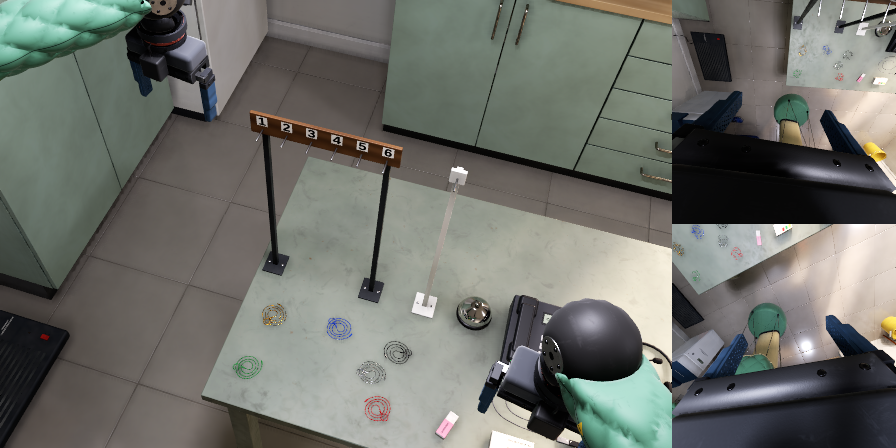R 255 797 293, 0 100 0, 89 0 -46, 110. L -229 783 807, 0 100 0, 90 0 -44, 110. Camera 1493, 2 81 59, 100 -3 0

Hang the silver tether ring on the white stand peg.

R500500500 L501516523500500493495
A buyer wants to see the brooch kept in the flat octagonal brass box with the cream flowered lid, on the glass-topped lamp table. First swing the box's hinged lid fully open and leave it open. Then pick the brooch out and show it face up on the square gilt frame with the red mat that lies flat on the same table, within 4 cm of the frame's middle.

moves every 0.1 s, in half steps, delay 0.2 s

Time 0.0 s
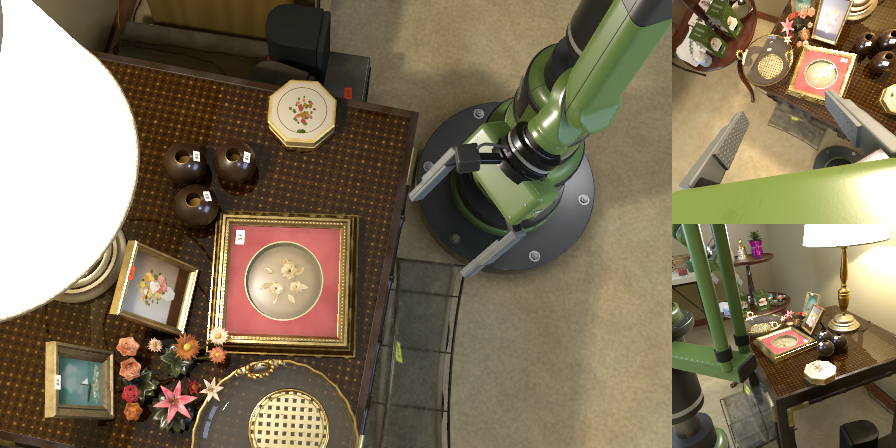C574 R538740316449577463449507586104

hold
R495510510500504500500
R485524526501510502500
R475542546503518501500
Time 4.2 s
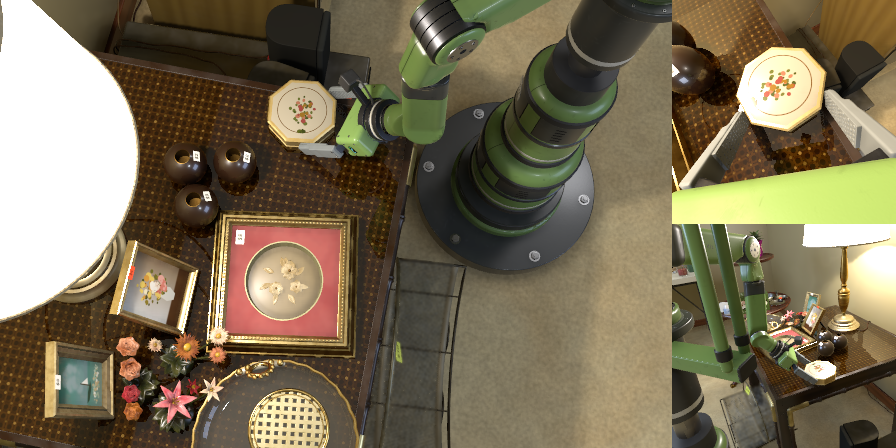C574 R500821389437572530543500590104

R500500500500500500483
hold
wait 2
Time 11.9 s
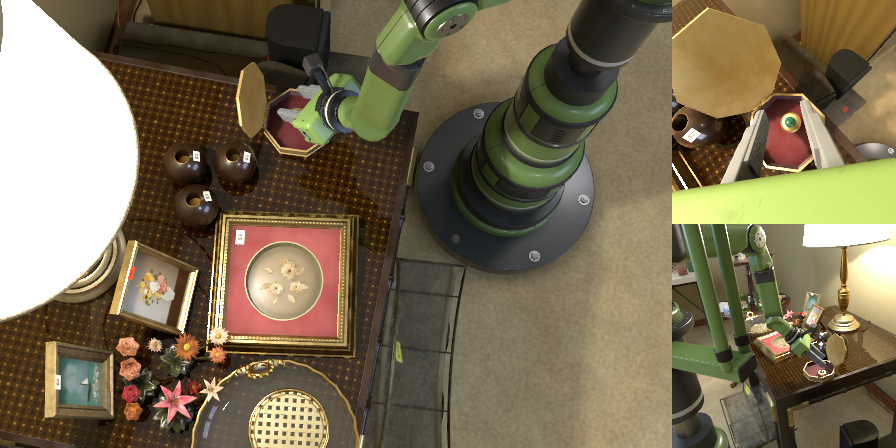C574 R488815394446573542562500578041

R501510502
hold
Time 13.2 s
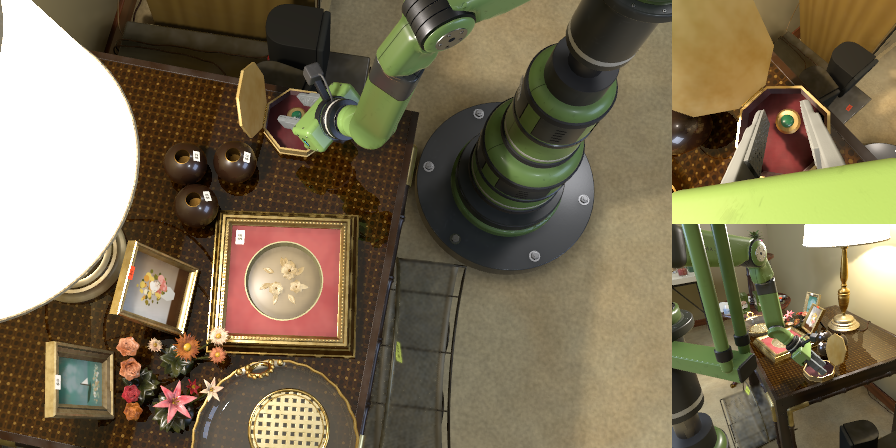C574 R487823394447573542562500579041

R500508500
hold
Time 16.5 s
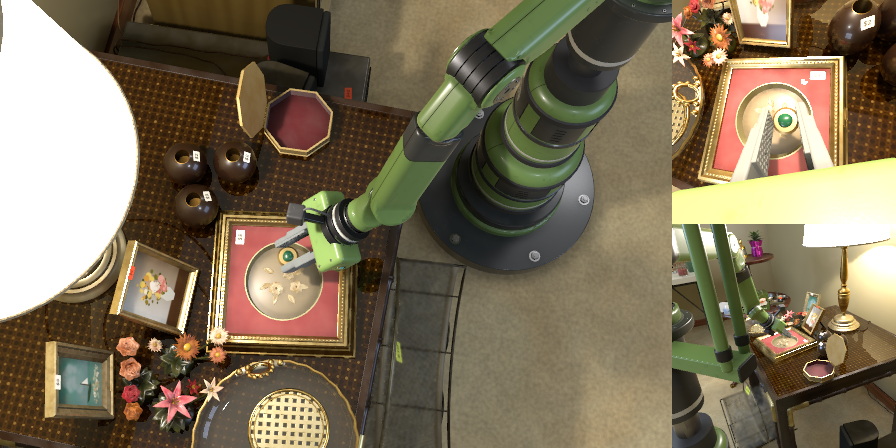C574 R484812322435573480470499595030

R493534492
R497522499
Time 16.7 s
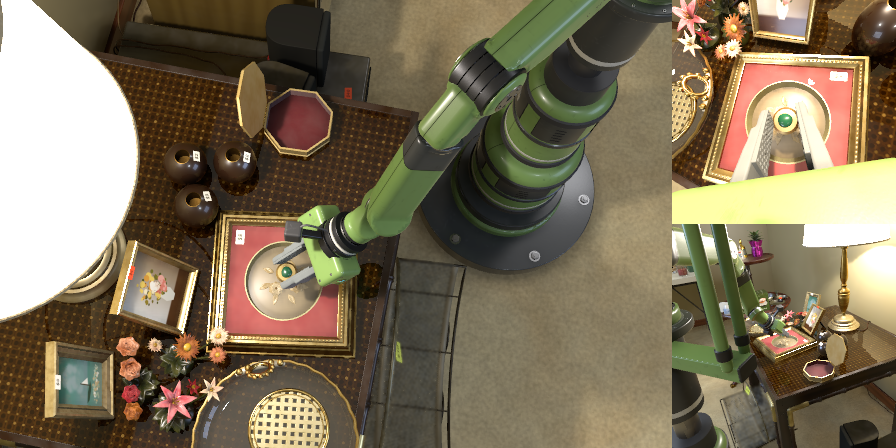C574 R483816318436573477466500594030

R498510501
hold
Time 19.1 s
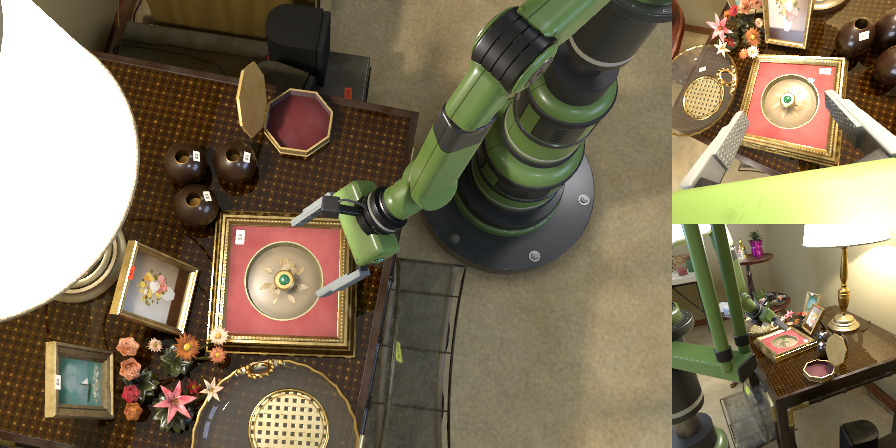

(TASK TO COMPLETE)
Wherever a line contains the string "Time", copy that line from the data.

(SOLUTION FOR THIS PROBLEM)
Time 0.0 s
Time 4.2 s
Time 11.9 s
Time 13.2 s
Time 16.5 s
Time 16.7 s
Time 19.1 s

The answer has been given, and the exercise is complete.